Skip to main
News

Data Best Practices for the New Year

Happy New Year, OUE! As we stride enthusiastically (or reluctantly) into 2025, it’s a great time to review best practices for working with the various types of data we encounter in our work. We need all sorts of data to do our work well, and a healthy data environment is crucial to supporting and informing our work in OUE and beyond. Several best practices and resources to support them are highlighted below. As always, don’t hesitate to reach out to the OUE Research team (molly.weeks@duke.edu) with questions and for consultation. We’re here to help!

  1. Know the sensitivity of your data according to Duke’s Data Classification Standard

    In our work as academic professionals, many of us regularly work with student records data that are protected by the Family Educational Rights and Privacy Act, or FERPA. Helpful information and a tutorial about understanding FERPA are available here. FERPA-protected data are considered “sensitive” under the Duke Data Classification standard, but other data we work with may be considered “restricted,” or, in rare cases, “public.”
     
  2. Store and transfer data in Duke-approved settings according to their sensitivity

    Once you know the classification of the data you’re working with, be sure to store and transfer those data using approved Duke services. Controlled-access cloud services such as Duke Box and Duke’s instance of Microsoft One Drive are approved for the storage and transfer of sensitive data and provide a great mechanism for storing and sharing data of any classification securely. Your computer desktop is not generally a secure place to store data, and e-mail is not a secure mechanism for data-sharing.
     
  3. Wherever possible, work with and store deidentified data, and report aggregated, as opposed to individual-level, data

    In many cases, access to personally identifiable information is integral to our work. In other cases, we don’t need or want to know which data come from which individuals. A great principle for protecting privacy and confidentiality is to work with data that have the least amount of identifiable information possible. When it’s not necessary to know the identity of individuals, we recommend removing unique identifiers (such as name, e-mail address, netID Duke unique ID, or EmplID), or not collecting unique identifiers in the first place.

    Beyond direct identifiers, it can be helpful to consider whether other pieces of information, alone or in combination, can be used to deduce the identity of an individual (often referred to in research settings as deductive disclosure). Considering deductive disclosure risk is especially relevant when reporting deidentified individual-level or aggregated data to broader audiences (for information about reducing risk of deductive disclosure in a research setting, see https://www.icpsr.umich.edu/web/pages/DSDR/disclosure.html).
     
  4. Delete temporary files after downloading data from the web (e.g., Qualtrics)

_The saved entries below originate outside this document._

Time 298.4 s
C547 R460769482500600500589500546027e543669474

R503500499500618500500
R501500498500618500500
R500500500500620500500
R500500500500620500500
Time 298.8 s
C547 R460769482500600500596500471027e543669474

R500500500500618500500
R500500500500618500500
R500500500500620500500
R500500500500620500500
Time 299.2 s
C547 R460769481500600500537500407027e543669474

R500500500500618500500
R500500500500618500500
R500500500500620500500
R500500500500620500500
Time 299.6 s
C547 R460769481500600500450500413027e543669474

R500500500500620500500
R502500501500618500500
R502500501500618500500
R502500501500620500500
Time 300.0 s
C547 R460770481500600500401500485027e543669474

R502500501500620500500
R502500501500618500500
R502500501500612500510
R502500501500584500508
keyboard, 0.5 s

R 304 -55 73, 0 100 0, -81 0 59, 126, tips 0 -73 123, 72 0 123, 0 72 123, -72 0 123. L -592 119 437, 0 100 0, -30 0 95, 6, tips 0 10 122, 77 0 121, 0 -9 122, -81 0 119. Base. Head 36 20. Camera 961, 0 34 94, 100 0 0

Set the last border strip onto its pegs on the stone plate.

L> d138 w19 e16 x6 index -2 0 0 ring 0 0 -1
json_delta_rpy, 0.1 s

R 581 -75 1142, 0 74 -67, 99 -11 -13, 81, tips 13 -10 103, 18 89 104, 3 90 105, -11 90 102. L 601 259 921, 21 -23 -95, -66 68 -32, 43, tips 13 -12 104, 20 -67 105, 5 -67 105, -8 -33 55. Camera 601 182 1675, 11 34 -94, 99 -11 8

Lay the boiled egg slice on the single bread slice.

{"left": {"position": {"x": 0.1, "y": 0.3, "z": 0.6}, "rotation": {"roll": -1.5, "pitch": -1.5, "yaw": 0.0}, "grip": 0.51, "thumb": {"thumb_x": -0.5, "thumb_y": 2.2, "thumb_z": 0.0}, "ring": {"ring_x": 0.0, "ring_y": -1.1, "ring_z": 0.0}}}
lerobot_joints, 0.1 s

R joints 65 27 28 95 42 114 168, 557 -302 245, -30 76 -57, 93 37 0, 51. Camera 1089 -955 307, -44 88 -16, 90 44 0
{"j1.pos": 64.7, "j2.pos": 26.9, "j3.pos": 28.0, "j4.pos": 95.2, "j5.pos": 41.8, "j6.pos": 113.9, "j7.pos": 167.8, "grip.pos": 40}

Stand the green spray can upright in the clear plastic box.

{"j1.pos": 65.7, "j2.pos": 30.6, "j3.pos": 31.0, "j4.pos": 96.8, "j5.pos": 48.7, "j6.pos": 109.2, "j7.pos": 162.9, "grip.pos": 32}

    When downloading data from Duke services on the web, such as Qualtrics, a temporary version of the data file is saved locally on your machine in a temporary or downloads (or similar) folder, which is not a secure location. A best practice is to delete all temporary instances of data files from your machine and empty the recycling bin or trash folder to make sure no local copies of the dataset are saved on your machine.